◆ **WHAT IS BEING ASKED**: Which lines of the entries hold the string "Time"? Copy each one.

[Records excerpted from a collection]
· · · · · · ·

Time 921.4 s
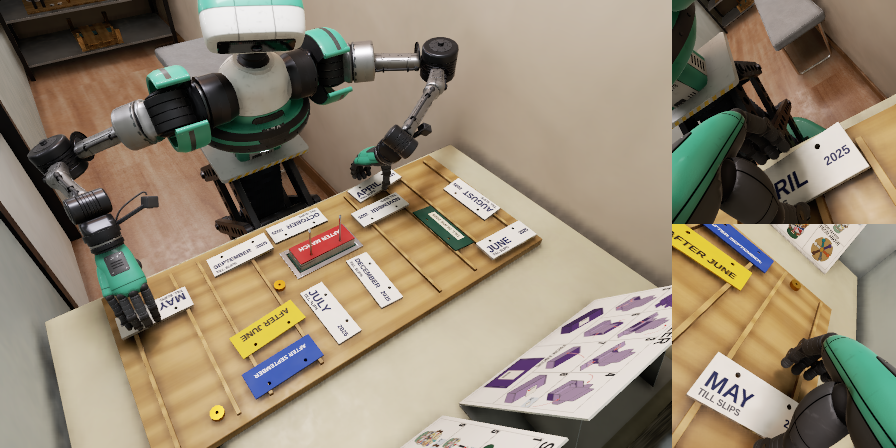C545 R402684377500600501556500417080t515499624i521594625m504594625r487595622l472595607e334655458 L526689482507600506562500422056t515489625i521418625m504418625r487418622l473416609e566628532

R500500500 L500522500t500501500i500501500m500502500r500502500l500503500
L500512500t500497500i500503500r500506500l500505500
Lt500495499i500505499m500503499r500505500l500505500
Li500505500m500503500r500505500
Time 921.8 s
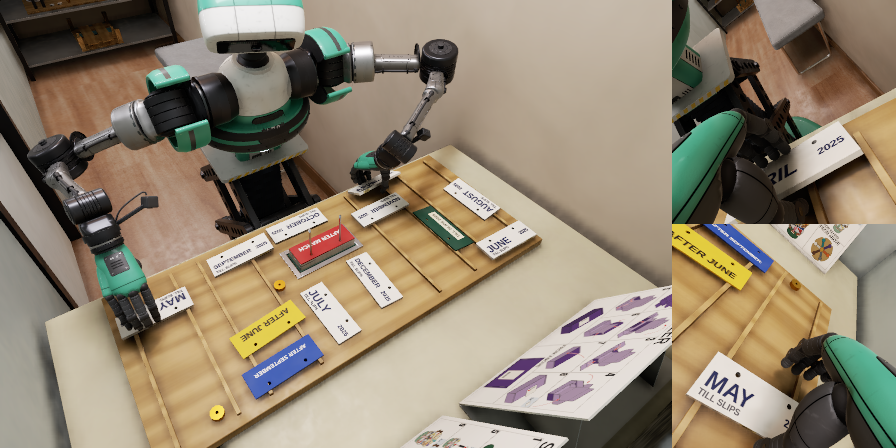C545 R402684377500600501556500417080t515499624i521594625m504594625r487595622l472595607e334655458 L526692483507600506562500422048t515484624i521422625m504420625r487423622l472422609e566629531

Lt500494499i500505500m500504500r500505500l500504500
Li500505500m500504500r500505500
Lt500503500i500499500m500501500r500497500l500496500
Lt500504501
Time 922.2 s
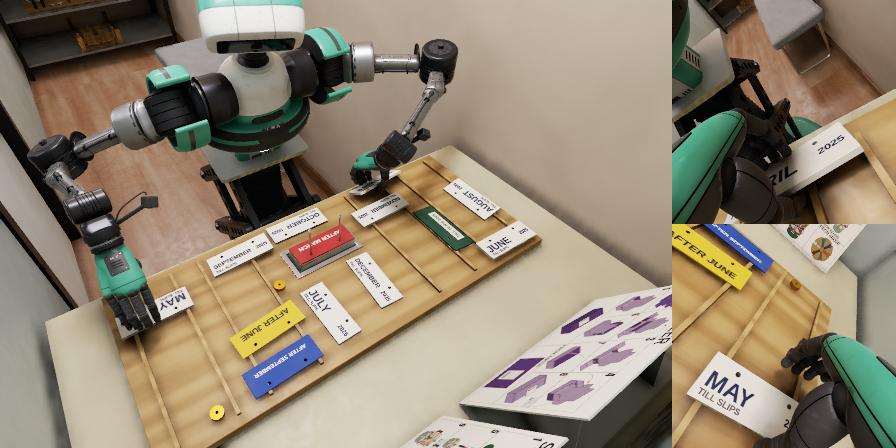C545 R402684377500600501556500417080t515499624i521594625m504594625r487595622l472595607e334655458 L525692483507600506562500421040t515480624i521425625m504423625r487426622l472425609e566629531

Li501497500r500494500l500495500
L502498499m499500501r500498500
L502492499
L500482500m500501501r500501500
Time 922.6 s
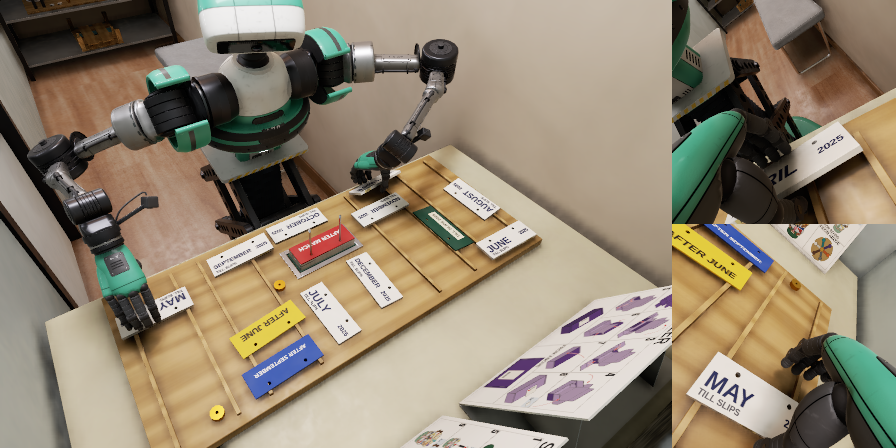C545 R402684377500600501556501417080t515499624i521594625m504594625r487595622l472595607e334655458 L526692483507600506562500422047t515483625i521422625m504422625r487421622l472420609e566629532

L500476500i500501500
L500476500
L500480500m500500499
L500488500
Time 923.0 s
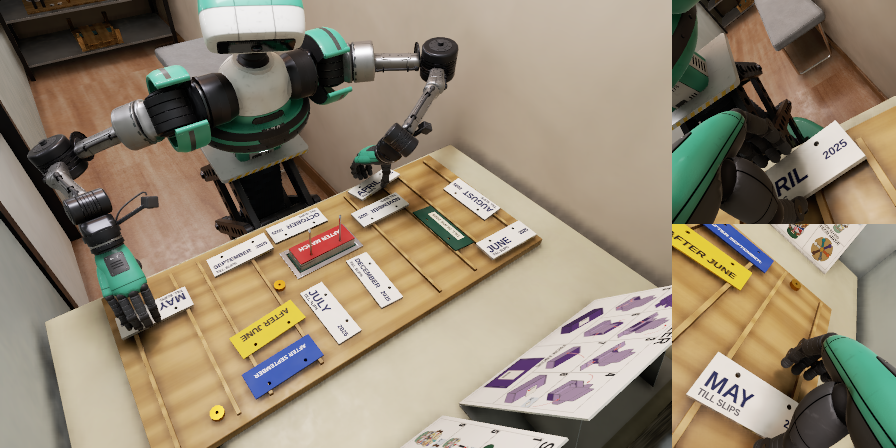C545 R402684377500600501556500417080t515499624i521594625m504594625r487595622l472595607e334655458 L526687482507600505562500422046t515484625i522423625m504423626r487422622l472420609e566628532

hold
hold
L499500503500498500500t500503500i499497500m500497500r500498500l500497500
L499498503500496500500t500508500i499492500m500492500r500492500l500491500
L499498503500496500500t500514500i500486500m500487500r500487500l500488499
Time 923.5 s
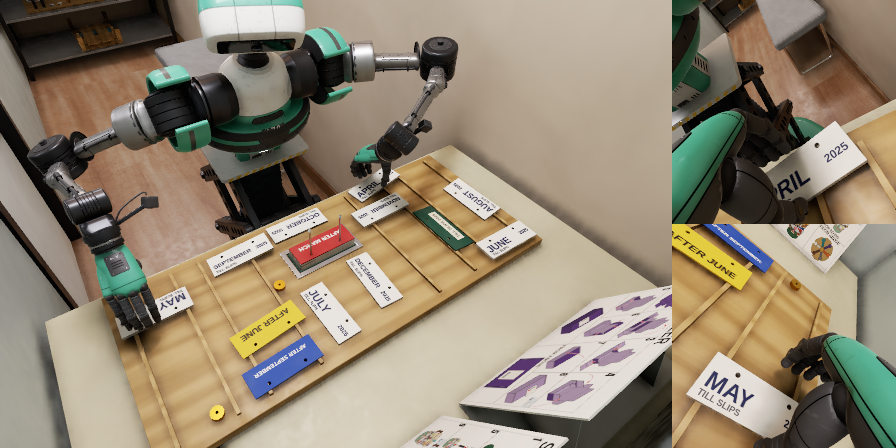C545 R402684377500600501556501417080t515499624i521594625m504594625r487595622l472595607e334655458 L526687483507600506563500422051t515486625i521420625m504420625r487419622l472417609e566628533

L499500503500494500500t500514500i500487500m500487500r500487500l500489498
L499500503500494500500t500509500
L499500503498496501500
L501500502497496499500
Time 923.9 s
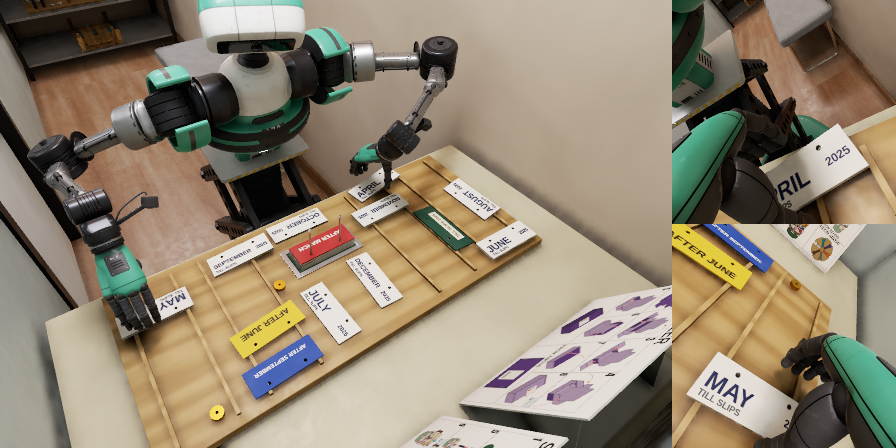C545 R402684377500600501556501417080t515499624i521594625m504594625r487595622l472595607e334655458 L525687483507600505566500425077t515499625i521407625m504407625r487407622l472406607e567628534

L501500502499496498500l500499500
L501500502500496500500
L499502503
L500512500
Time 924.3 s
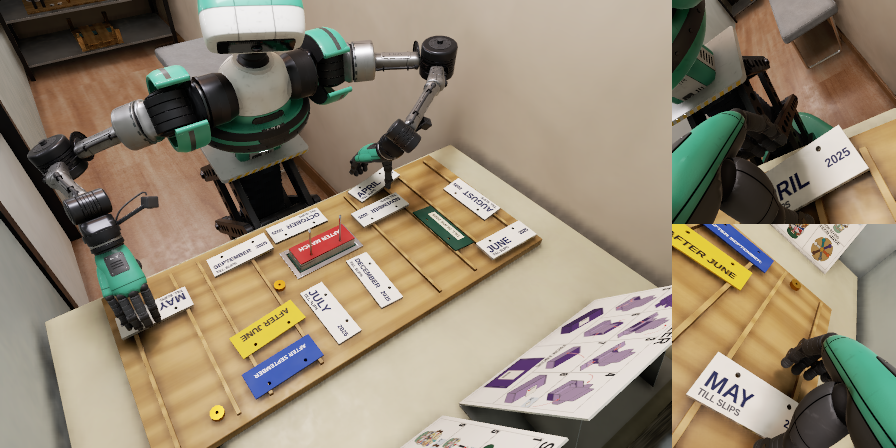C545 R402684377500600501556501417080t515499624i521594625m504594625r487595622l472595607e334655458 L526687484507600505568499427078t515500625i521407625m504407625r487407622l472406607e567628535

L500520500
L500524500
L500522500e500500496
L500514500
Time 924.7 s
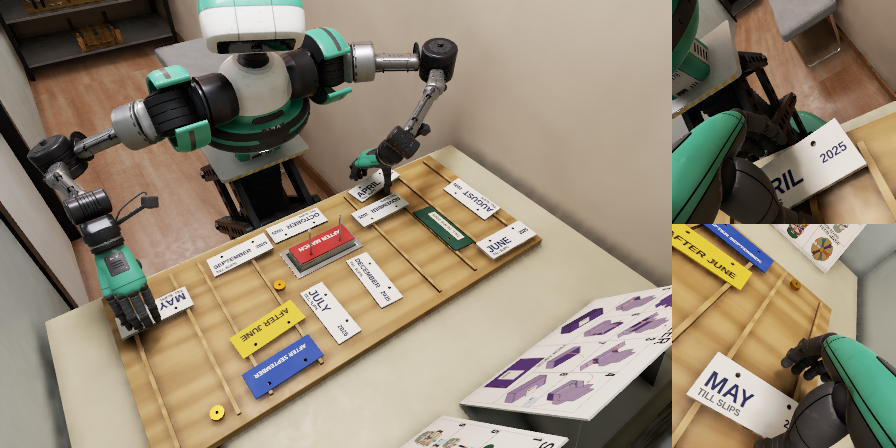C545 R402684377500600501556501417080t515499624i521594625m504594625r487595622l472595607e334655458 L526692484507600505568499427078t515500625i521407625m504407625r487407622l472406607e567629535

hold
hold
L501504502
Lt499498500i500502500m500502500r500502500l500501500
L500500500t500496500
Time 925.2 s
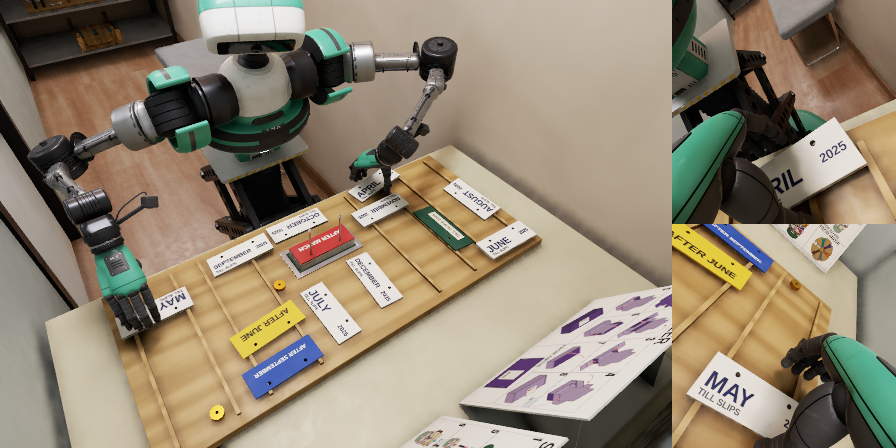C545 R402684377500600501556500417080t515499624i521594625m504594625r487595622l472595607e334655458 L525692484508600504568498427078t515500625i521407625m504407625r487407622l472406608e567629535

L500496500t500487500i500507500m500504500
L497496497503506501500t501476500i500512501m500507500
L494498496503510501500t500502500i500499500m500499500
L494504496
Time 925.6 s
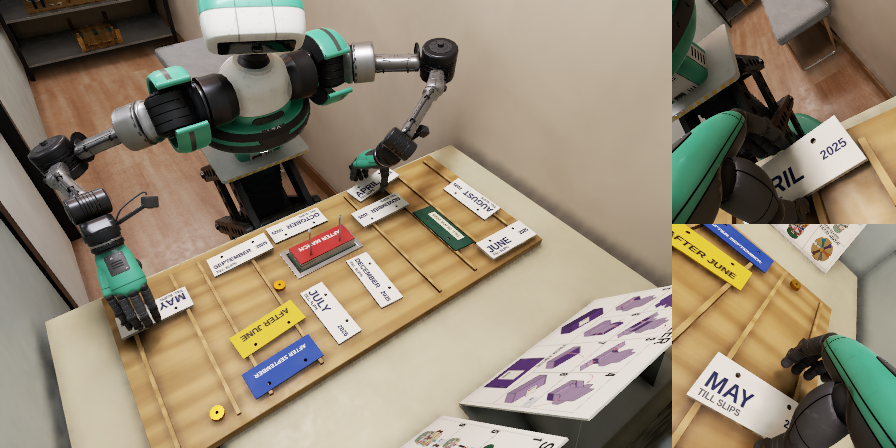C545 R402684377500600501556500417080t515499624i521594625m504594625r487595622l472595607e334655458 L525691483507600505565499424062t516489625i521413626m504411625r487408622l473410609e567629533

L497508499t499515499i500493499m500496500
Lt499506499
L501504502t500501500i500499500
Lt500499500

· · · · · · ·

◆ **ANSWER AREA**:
Time 921.4 s
Time 921.8 s
Time 922.2 s
Time 922.6 s
Time 923.0 s
Time 923.5 s
Time 923.9 s
Time 924.3 s
Time 924.7 s
Time 925.2 s
Time 925.6 s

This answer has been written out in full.